Encima se alzó una airosa espadaña de tres troneras con sus respectivas columnillas, al modo románico.
La portada del muro norte
En
el exterior del edificio, lo más significativo es la portada,
que se localiza en el muro norte y que marca el inicio de una nueva
concepción de portada en el gótico catalán,
debido al naturalismo y el carácter narrativo del relieve
del tímpano. Esta portada guarda ciertas semejanzas con la
de Sant Miquèu de Viella.
Está compuesta por un vano con un arco de medio punto abocinado por medio de cuatro arquivoltas, que apoyan sobre los correspondientes capiteles, asentados sobre columnas con basas.
Los
capiteles del lado de poniente tienen representadas formas zoomorfas
(arpías con los cuellos entrelazados) y antropomorfas (quizás
la escena del Pecado Original y un hombre acosado por un dragón
de larga cola), figuras que demuestran una gran expresividad, mientras
que en los de oriente hay formas vegetales.

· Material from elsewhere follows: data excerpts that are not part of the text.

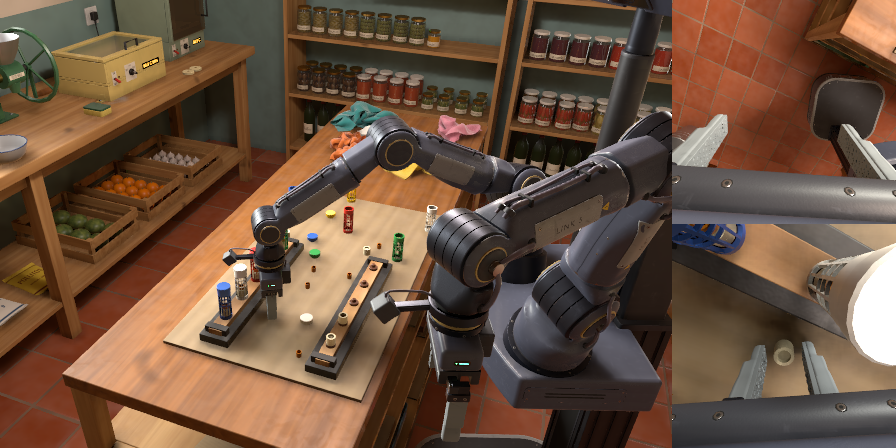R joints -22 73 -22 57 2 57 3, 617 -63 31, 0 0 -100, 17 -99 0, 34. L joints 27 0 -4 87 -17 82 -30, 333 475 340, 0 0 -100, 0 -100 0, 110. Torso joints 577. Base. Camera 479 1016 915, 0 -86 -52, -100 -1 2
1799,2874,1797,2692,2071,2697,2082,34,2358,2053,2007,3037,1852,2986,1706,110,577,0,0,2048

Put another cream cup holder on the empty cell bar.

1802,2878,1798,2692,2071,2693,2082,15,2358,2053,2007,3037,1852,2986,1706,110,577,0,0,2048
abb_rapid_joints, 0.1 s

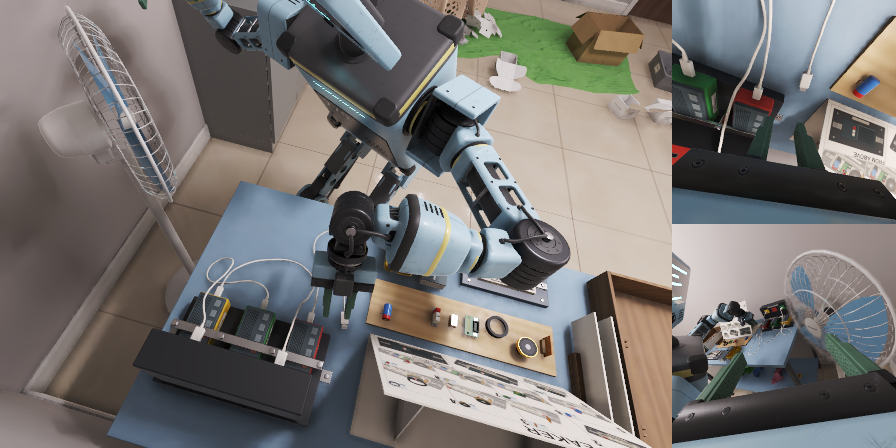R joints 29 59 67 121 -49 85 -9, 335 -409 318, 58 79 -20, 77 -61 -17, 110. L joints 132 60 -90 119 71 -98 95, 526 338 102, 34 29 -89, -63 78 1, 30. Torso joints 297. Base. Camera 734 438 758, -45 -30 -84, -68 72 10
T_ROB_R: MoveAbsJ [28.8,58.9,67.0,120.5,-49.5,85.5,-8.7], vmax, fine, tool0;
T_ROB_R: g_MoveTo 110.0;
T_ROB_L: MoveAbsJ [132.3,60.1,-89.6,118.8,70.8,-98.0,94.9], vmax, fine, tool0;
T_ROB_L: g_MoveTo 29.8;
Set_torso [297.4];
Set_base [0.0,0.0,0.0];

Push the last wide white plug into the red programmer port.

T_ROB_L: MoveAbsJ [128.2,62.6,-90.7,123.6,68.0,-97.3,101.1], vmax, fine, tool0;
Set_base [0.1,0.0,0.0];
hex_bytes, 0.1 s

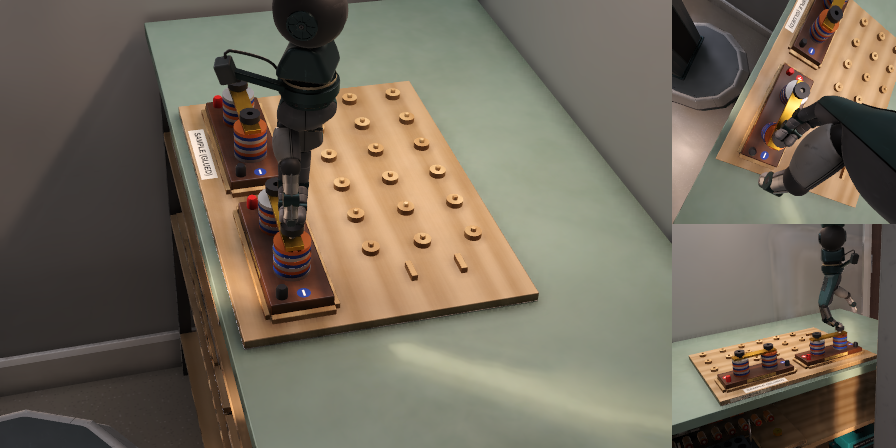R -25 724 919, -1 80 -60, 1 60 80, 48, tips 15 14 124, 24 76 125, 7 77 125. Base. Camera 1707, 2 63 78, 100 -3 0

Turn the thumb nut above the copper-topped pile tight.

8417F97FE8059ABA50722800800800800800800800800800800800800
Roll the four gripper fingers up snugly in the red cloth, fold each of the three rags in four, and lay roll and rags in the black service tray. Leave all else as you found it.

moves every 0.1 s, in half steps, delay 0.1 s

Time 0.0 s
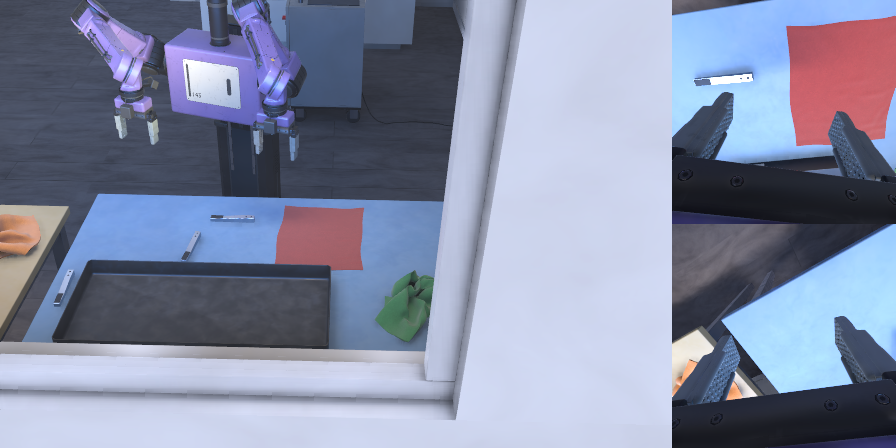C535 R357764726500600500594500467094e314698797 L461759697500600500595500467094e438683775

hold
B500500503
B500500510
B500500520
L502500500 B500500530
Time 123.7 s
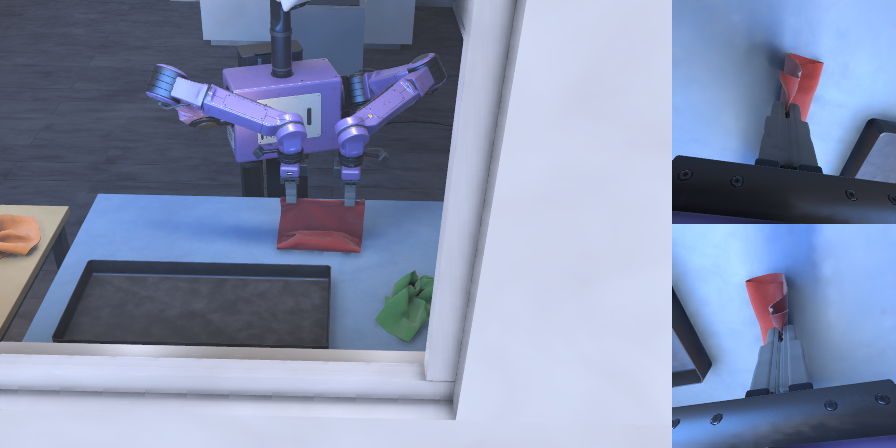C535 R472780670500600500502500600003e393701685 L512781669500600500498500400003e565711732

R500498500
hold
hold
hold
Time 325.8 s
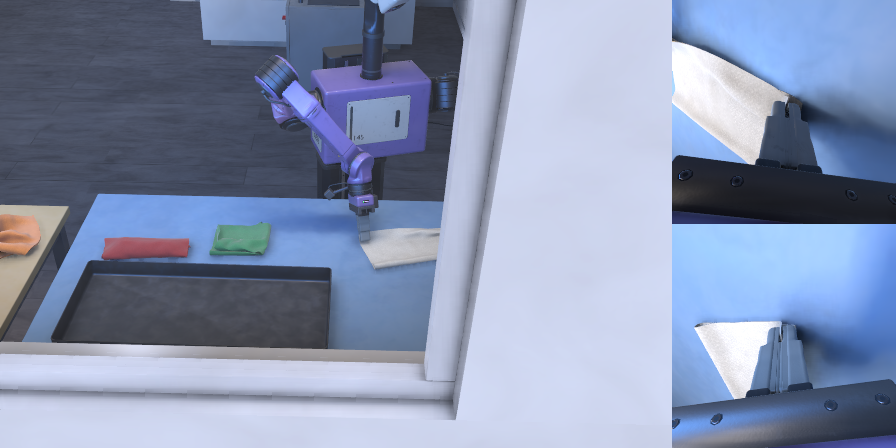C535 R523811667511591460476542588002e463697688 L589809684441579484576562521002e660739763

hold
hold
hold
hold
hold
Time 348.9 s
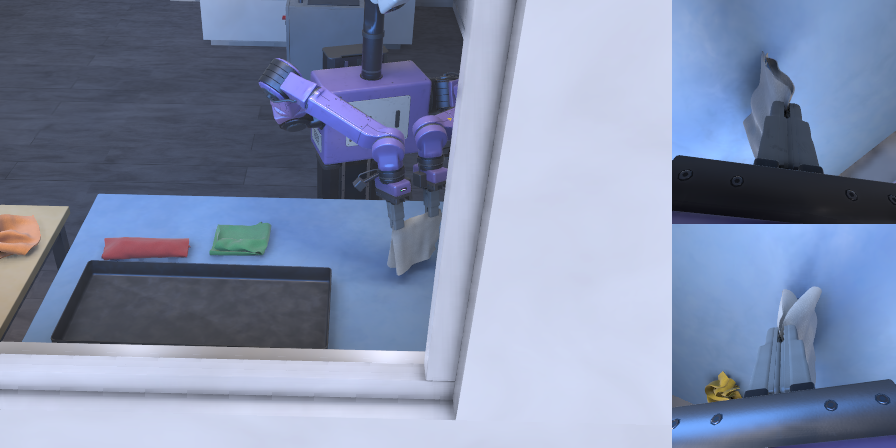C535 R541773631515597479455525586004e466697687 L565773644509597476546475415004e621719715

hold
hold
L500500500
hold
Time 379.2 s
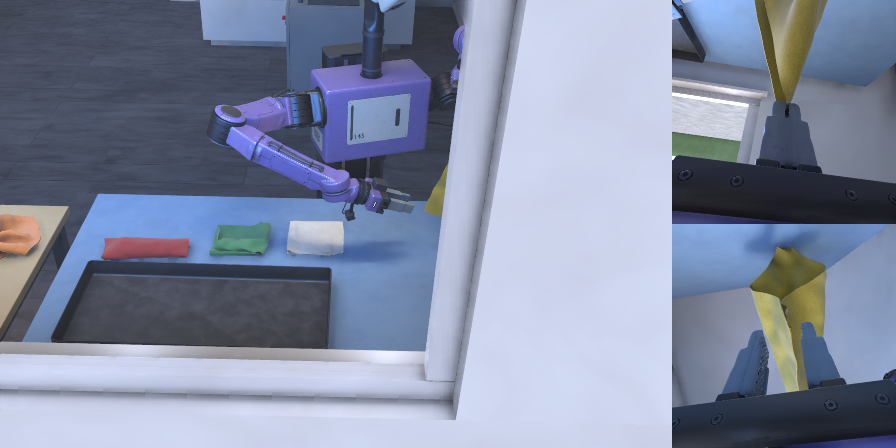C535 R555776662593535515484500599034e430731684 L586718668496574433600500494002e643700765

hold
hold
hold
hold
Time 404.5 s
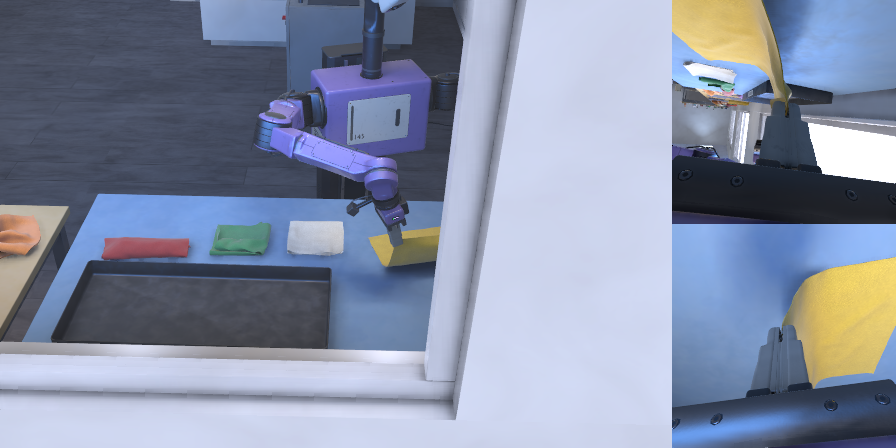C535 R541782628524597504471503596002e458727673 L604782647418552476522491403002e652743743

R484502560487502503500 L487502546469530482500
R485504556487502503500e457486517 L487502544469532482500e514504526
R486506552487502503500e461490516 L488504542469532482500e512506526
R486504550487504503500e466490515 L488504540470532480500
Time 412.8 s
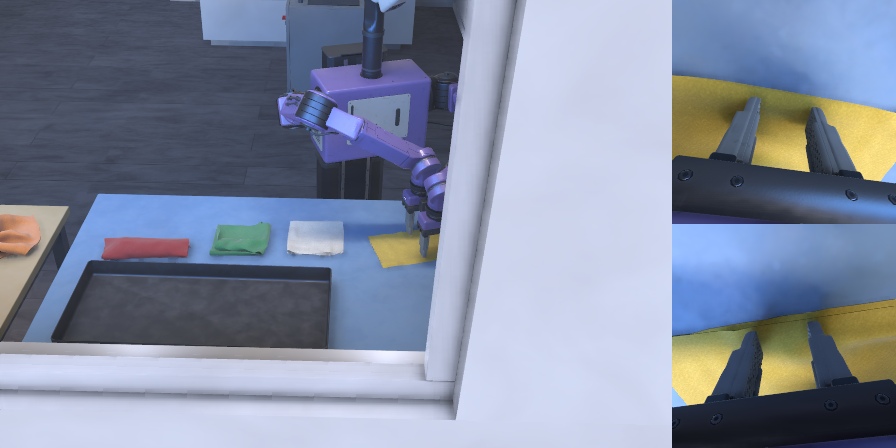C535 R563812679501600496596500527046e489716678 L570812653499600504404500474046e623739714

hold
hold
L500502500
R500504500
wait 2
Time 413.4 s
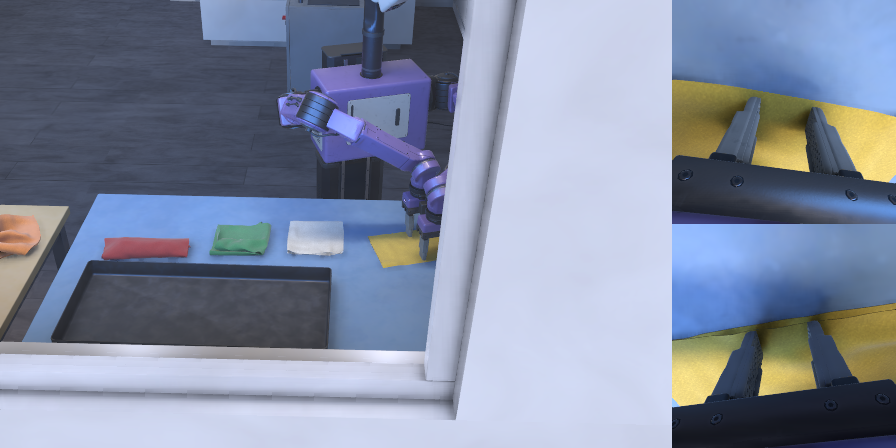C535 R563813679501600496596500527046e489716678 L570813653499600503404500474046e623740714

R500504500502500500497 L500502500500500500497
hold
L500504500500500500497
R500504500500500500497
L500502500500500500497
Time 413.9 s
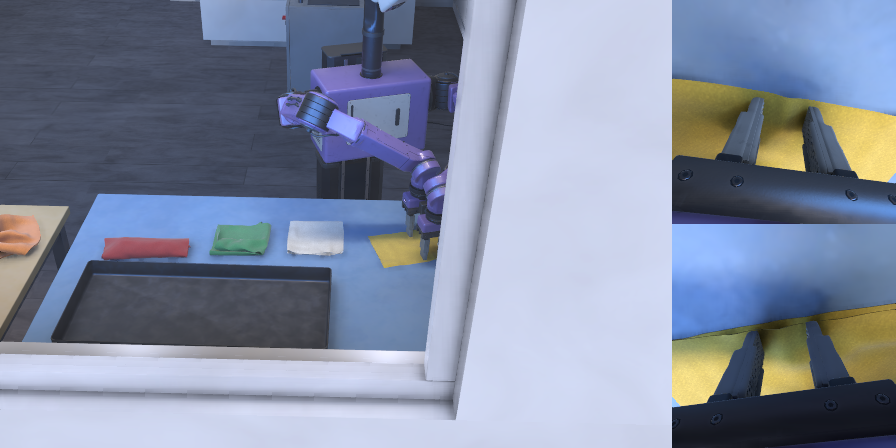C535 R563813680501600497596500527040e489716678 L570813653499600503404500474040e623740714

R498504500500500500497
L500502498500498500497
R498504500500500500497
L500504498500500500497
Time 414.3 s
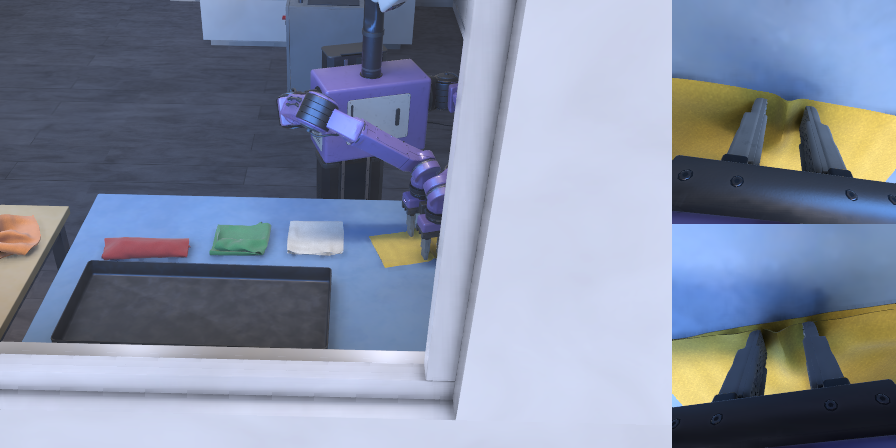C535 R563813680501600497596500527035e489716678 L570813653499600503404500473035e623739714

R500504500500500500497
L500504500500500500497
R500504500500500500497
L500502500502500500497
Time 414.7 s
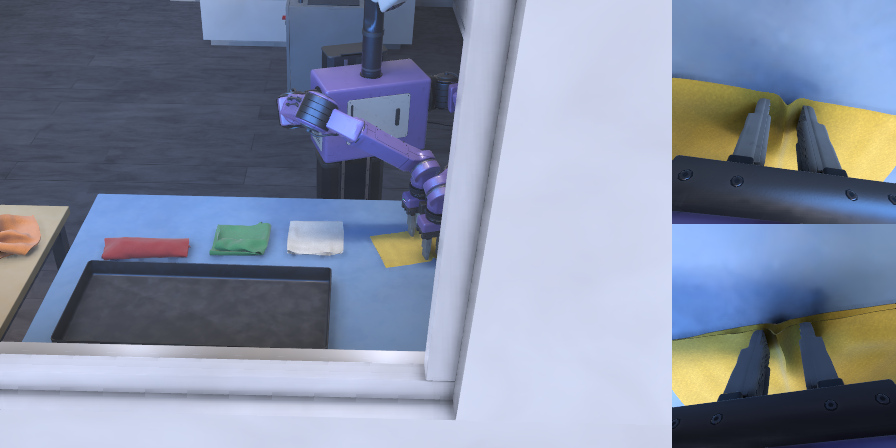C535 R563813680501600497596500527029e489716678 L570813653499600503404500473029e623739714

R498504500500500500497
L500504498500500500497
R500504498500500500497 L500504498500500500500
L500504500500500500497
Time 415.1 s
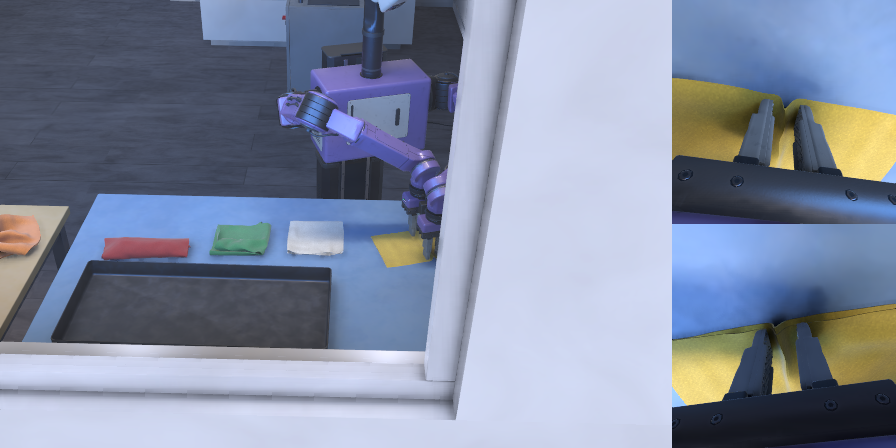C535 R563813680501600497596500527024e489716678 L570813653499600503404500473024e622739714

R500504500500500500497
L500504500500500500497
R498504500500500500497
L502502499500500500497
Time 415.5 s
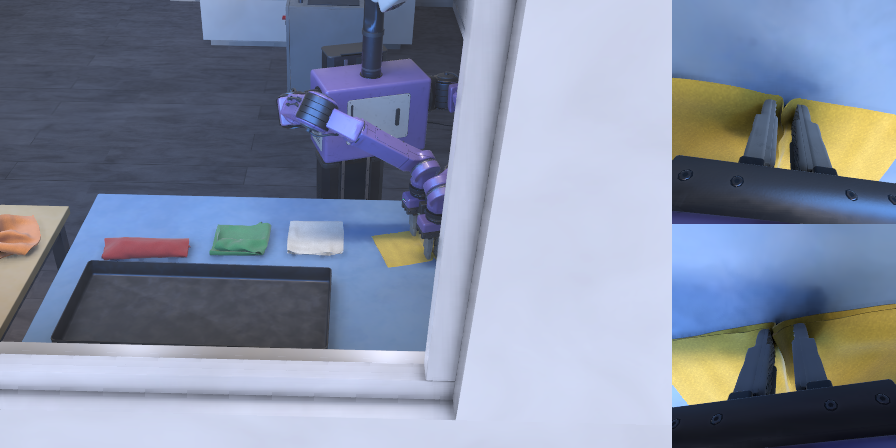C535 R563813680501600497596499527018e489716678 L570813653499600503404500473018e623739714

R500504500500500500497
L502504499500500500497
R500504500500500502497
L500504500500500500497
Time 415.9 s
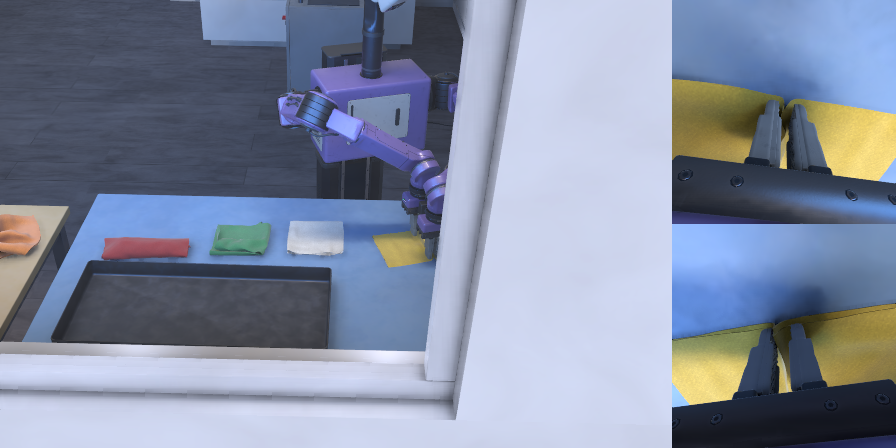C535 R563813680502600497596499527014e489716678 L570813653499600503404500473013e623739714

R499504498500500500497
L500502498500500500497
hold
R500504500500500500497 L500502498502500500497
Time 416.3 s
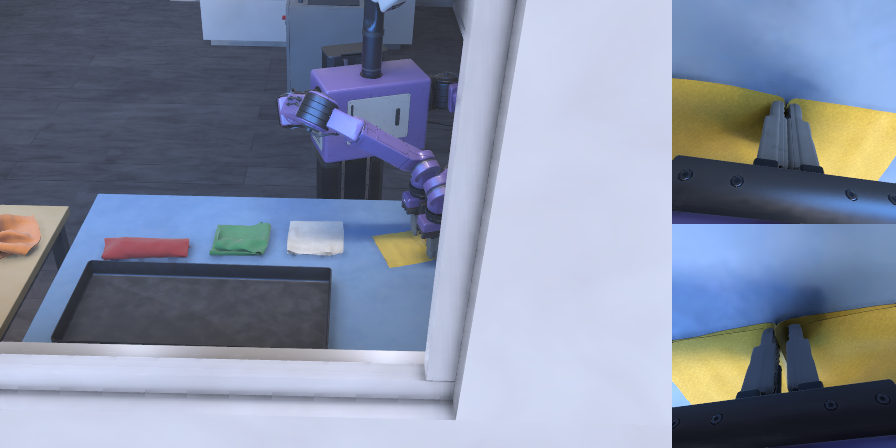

Enmarcando la arquivolta externa, hay una franja con la característica decoración de bolas jaquesas, que también pueden verse en otras partes del edificio, como en la ventana gótica del hastial.
En
las arquivoltas hay una representación de una de las escenas
más frecuentes de las portadas góticas: el Juicio
Final. Unos persdonajes (deberían ser ángeles) anuncian
el acontecimiento con sus cuernos, mientras que los muertos salen
de sus sepulcros.
Merece la pena detenerse para ver cada una de estas figuras de forma individualizada, pues en la escena están representados todos los estamentos de la sociedad medieval, sobresaliendo especialmente la gran cantidad de músicos que parecen con sus respectivos instrumentos: fídulas, flautas y salterios.
En el tímpano, presidiendo la escena, hay una representación de la Virgen con el Niño sentado sobre su falda, en una representación un tanto hierática que todavía bebe de la estética románica.

A
su izquierda está representada la Anunciación, y a
su derecha, dos figuras cuya identificación ha generado más
problemas, aunque podría ser la escena de la creación
de Adán, o alguno de los milagros narrados en los Evangelios,
quizás la resurrección de Lázaro.
Interior
El
interior del edificio tiene una sola nave, aunque desde el exterior
se puede pensar que tiene tres, debido al número de ábsides,
es muy luminosa, debido a las ventanas del hastial, los ábsides,
y los muros laterales, que permiten la entrada de abundante luz
natural.
Lo más interesante del interior es el mobiliario
litúrgico. De época medieval, destaca una pila bautismal
sin ninguna decoración, tallada en una pieza monolítica;
una basa románica con unos relieves de figuras humanas, que
sostiene un fuste sobre el que se ha colocado una pila de agua bendita
realizada siguiendo la estética renacentista, con decoración
de hojas de acanto; y un retablo de San Sernilh, destacada obra
del Maestro de Viella, fechada en el último tercio del siglo
XV. También son interesantes el frontal de altar de terciopelo
con las figuras de San Sernilh y San Estèue, del siglo XVI,
y una cruz procesional de plata sobredorada, realizada en el XVII.